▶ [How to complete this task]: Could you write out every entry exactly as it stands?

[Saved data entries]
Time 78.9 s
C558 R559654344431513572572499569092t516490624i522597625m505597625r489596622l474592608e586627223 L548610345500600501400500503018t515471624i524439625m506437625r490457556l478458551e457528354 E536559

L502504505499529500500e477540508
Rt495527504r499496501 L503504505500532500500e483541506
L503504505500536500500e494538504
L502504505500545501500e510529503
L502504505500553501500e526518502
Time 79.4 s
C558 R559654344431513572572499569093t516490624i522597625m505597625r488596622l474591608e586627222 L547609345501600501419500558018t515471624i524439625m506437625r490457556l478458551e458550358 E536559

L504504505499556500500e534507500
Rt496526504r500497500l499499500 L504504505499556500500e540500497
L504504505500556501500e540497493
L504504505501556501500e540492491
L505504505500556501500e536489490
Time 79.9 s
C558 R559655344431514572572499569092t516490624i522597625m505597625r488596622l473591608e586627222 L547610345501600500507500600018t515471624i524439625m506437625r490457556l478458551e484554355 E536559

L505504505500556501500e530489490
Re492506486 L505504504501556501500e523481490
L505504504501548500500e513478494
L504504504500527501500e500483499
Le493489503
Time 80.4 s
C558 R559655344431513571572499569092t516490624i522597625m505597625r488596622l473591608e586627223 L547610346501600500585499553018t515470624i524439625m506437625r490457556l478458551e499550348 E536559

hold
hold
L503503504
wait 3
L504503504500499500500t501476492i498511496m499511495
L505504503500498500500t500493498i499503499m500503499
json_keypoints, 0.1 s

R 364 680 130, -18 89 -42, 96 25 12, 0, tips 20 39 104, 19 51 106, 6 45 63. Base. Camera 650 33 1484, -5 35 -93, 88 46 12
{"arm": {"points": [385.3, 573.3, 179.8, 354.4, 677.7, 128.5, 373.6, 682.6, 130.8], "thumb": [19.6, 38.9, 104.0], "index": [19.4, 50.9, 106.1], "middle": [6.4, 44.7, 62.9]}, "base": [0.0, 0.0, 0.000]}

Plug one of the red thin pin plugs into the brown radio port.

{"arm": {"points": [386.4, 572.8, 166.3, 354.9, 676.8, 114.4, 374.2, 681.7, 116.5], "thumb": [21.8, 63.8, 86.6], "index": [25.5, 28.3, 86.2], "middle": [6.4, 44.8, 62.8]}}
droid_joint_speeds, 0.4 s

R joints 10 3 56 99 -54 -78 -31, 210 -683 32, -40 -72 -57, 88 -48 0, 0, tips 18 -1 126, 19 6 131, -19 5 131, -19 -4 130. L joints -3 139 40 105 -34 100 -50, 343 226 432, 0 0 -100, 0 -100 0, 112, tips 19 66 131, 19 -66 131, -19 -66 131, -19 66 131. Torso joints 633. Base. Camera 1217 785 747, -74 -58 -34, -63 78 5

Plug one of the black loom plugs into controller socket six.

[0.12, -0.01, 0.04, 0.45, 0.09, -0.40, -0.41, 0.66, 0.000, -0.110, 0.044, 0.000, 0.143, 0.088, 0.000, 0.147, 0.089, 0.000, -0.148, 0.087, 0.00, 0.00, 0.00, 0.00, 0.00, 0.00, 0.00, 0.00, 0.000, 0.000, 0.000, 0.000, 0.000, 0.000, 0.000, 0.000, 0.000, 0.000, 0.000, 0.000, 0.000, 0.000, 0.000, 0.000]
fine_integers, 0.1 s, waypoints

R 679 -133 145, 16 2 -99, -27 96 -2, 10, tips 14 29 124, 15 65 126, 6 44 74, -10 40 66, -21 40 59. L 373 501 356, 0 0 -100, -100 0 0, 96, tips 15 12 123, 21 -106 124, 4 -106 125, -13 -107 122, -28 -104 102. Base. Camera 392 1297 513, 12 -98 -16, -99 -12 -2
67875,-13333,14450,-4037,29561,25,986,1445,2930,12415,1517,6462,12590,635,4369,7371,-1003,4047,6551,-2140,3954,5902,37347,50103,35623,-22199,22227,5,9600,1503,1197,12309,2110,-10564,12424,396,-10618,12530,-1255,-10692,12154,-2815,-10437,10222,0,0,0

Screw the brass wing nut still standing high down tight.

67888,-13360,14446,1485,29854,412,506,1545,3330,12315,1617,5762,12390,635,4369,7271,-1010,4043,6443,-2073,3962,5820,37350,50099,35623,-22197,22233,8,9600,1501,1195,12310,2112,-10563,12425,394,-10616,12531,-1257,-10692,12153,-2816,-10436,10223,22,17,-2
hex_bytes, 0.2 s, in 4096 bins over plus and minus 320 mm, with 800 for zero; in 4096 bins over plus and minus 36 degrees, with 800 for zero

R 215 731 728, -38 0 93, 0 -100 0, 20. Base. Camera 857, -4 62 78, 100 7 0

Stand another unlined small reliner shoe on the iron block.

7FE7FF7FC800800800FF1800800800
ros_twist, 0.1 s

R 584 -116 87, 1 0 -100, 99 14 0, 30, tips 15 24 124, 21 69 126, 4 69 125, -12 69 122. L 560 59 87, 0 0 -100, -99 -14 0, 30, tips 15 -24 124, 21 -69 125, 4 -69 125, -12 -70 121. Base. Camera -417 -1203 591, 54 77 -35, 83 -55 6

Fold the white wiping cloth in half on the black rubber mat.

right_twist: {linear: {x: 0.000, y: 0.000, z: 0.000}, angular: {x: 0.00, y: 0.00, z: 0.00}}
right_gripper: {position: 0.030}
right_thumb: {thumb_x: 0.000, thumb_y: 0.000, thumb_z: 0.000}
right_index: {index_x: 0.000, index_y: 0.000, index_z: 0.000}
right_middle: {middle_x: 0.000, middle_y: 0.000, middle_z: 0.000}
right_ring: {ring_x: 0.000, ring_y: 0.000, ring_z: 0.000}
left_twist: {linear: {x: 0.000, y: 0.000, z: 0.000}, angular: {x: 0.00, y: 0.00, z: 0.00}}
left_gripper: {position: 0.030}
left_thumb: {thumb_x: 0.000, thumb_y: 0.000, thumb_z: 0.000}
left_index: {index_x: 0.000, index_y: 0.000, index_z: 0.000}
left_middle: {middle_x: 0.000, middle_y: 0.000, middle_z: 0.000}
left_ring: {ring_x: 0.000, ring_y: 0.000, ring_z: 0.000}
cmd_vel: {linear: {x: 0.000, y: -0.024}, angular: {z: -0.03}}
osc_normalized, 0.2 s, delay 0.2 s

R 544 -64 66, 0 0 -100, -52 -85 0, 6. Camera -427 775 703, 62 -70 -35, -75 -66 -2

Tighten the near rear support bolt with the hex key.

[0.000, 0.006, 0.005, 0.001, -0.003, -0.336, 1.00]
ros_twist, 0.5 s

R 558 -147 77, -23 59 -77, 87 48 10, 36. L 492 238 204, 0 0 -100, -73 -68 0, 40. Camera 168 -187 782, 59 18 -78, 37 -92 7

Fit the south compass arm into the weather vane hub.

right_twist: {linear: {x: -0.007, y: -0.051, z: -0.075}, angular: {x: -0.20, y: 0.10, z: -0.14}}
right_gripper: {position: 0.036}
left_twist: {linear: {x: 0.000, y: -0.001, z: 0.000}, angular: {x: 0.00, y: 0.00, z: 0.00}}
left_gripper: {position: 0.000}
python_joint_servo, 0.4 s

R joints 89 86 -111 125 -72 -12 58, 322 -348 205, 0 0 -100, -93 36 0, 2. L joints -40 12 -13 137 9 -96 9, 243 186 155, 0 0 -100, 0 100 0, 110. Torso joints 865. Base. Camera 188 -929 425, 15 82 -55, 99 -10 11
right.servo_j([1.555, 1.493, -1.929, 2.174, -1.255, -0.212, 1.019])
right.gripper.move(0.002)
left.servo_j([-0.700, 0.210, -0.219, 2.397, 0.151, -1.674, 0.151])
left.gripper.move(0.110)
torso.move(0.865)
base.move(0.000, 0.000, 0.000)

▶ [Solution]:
Time 78.9 s
C558 R559654344431513572572499569092t516490624i522597625m505597625r489596622l474592608e586627223 L548610345500600501400500503018t515471624i524439625m506437625r490457556l478458551e457528354 E536559

L502504505499529500500e477540508
Rt495527504r499496501 L503504505500532500500e483541506
L503504505500536500500e494538504
L502504505500545501500e510529503
L502504505500553501500e526518502
Time 79.4 s
C558 R559654344431513572572499569093t516490624i522597625m505597625r488596622l474591608e586627222 L547609345501600501419500558018t515471624i524439625m506437625r490457556l478458551e458550358 E536559

L504504505499556500500e534507500
Rt496526504r500497500l499499500 L504504505499556500500e540500497
L504504505500556501500e540497493
L504504505501556501500e540492491
L505504505500556501500e536489490
Time 79.9 s
C558 R559655344431514572572499569092t516490624i522597625m505597625r488596622l473591608e586627222 L547610345501600500507500600018t515471624i524439625m506437625r490457556l478458551e484554355 E536559

L505504505500556501500e530489490
Re492506486 L505504504501556501500e523481490
L505504504501548500500e513478494
L504504504500527501500e500483499
Le493489503
Time 80.4 s
C558 R559655344431513571572499569092t516490624i522597625m505597625r488596622l473591608e586627223 L547610346501600500585499553018t515470624i524439625m506437625r490457556l478458551e499550348 E536559

hold
hold
L503503504
wait 3
L504503504500499500500t501476492i498511496m499511495
L505504503500498500500t500493498i499503499m500503499
json_keypoints, 0.1 s

R 364 680 130, -18 89 -42, 96 25 12, 0, tips 20 39 104, 19 51 106, 6 45 63. Base. Camera 650 33 1484, -5 35 -93, 88 46 12
{"arm": {"points": [385.3, 573.3, 179.8, 354.4, 677.7, 128.5, 373.6, 682.6, 130.8], "thumb": [19.6, 38.9, 104.0], "index": [19.4, 50.9, 106.1], "middle": [6.4, 44.7, 62.9]}, "base": [0.0, 0.0, 0.000]}

Plug one of the red thin pin plugs into the brown radio port.

{"arm": {"points": [386.4, 572.8, 166.3, 354.9, 676.8, 114.4, 374.2, 681.7, 116.5], "thumb": [21.8, 63.8, 86.6], "index": [25.5, 28.3, 86.2], "middle": [6.4, 44.8, 62.8]}}
droid_joint_speeds, 0.4 s

R joints 10 3 56 99 -54 -78 -31, 210 -683 32, -40 -72 -57, 88 -48 0, 0, tips 18 -1 126, 19 6 131, -19 5 131, -19 -4 130. L joints -3 139 40 105 -34 100 -50, 343 226 432, 0 0 -100, 0 -100 0, 112, tips 19 66 131, 19 -66 131, -19 -66 131, -19 66 131. Torso joints 633. Base. Camera 1217 785 747, -74 -58 -34, -63 78 5

Plug one of the black loom plugs into controller socket six.

[0.12, -0.01, 0.04, 0.45, 0.09, -0.40, -0.41, 0.66, 0.000, -0.110, 0.044, 0.000, 0.143, 0.088, 0.000, 0.147, 0.089, 0.000, -0.148, 0.087, 0.00, 0.00, 0.00, 0.00, 0.00, 0.00, 0.00, 0.00, 0.000, 0.000, 0.000, 0.000, 0.000, 0.000, 0.000, 0.000, 0.000, 0.000, 0.000, 0.000, 0.000, 0.000, 0.000, 0.000]
fine_integers, 0.1 s, waypoints

R 679 -133 145, 16 2 -99, -27 96 -2, 10, tips 14 29 124, 15 65 126, 6 44 74, -10 40 66, -21 40 59. L 373 501 356, 0 0 -100, -100 0 0, 96, tips 15 12 123, 21 -106 124, 4 -106 125, -13 -107 122, -28 -104 102. Base. Camera 392 1297 513, 12 -98 -16, -99 -12 -2
67875,-13333,14450,-4037,29561,25,986,1445,2930,12415,1517,6462,12590,635,4369,7371,-1003,4047,6551,-2140,3954,5902,37347,50103,35623,-22199,22227,5,9600,1503,1197,12309,2110,-10564,12424,396,-10618,12530,-1255,-10692,12154,-2815,-10437,10222,0,0,0

Screw the brass wing nut still standing high down tight.

67888,-13360,14446,1485,29854,412,506,1545,3330,12315,1617,5762,12390,635,4369,7271,-1010,4043,6443,-2073,3962,5820,37350,50099,35623,-22197,22233,8,9600,1501,1195,12310,2112,-10563,12425,394,-10616,12531,-1257,-10692,12153,-2816,-10436,10223,22,17,-2
hex_bytes, 0.2 s, in 4096 bins over plus and minus 320 mm, with 800 for zero; in 4096 bins over plus and minus 36 degrees, with 800 for zero

R 215 731 728, -38 0 93, 0 -100 0, 20. Base. Camera 857, -4 62 78, 100 7 0

Stand another unlined small reliner shoe on the iron block.

7FE7FF7FC800800800FF1800800800
ros_twist, 0.1 s

R 584 -116 87, 1 0 -100, 99 14 0, 30, tips 15 24 124, 21 69 126, 4 69 125, -12 69 122. L 560 59 87, 0 0 -100, -99 -14 0, 30, tips 15 -24 124, 21 -69 125, 4 -69 125, -12 -70 121. Base. Camera -417 -1203 591, 54 77 -35, 83 -55 6

Fold the white wiping cloth in half on the black rubber mat.

right_twist: {linear: {x: 0.000, y: 0.000, z: 0.000}, angular: {x: 0.00, y: 0.00, z: 0.00}}
right_gripper: {position: 0.030}
right_thumb: {thumb_x: 0.000, thumb_y: 0.000, thumb_z: 0.000}
right_index: {index_x: 0.000, index_y: 0.000, index_z: 0.000}
right_middle: {middle_x: 0.000, middle_y: 0.000, middle_z: 0.000}
right_ring: {ring_x: 0.000, ring_y: 0.000, ring_z: 0.000}
left_twist: {linear: {x: 0.000, y: 0.000, z: 0.000}, angular: {x: 0.00, y: 0.00, z: 0.00}}
left_gripper: {position: 0.030}
left_thumb: {thumb_x: 0.000, thumb_y: 0.000, thumb_z: 0.000}
left_index: {index_x: 0.000, index_y: 0.000, index_z: 0.000}
left_middle: {middle_x: 0.000, middle_y: 0.000, middle_z: 0.000}
left_ring: {ring_x: 0.000, ring_y: 0.000, ring_z: 0.000}
cmd_vel: {linear: {x: 0.000, y: -0.024}, angular: {z: -0.03}}
osc_normalized, 0.2 s, delay 0.2 s

R 544 -64 66, 0 0 -100, -52 -85 0, 6. Camera -427 775 703, 62 -70 -35, -75 -66 -2

Tighten the near rear support bolt with the hex key.

[0.000, 0.006, 0.005, 0.001, -0.003, -0.336, 1.00]
ros_twist, 0.5 s

R 558 -147 77, -23 59 -77, 87 48 10, 36. L 492 238 204, 0 0 -100, -73 -68 0, 40. Camera 168 -187 782, 59 18 -78, 37 -92 7

Fit the south compass arm into the weather vane hub.

right_twist: {linear: {x: -0.007, y: -0.051, z: -0.075}, angular: {x: -0.20, y: 0.10, z: -0.14}}
right_gripper: {position: 0.036}
left_twist: {linear: {x: 0.000, y: -0.001, z: 0.000}, angular: {x: 0.00, y: 0.00, z: 0.00}}
left_gripper: {position: 0.000}
python_joint_servo, 0.4 s

R joints 89 86 -111 125 -72 -12 58, 322 -348 205, 0 0 -100, -93 36 0, 2. L joints -40 12 -13 137 9 -96 9, 243 186 155, 0 0 -100, 0 100 0, 110. Torso joints 865. Base. Camera 188 -929 425, 15 82 -55, 99 -10 11
right.servo_j([1.555, 1.493, -1.929, 2.174, -1.255, -0.212, 1.019])
right.gripper.move(0.002)
left.servo_j([-0.700, 0.210, -0.219, 2.397, 0.151, -1.674, 0.151])
left.gripper.move(0.110)
torso.move(0.865)
base.move(0.000, 0.000, 0.000)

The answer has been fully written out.